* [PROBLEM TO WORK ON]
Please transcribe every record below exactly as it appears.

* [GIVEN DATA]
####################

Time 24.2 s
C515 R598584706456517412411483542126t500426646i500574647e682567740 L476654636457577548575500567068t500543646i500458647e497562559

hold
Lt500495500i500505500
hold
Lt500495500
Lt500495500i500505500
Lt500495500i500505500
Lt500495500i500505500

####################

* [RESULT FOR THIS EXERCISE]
Time 24.2 s
C515 R598584706456517412411483542126t500426646i500574647e682567740 L476654636457577548575500567068t500543646i500458647e497562559

hold
Lt500495500i500505500
hold
Lt500495500
Lt500495500i500505500
Lt500495500i500505500
Lt500495500i500505500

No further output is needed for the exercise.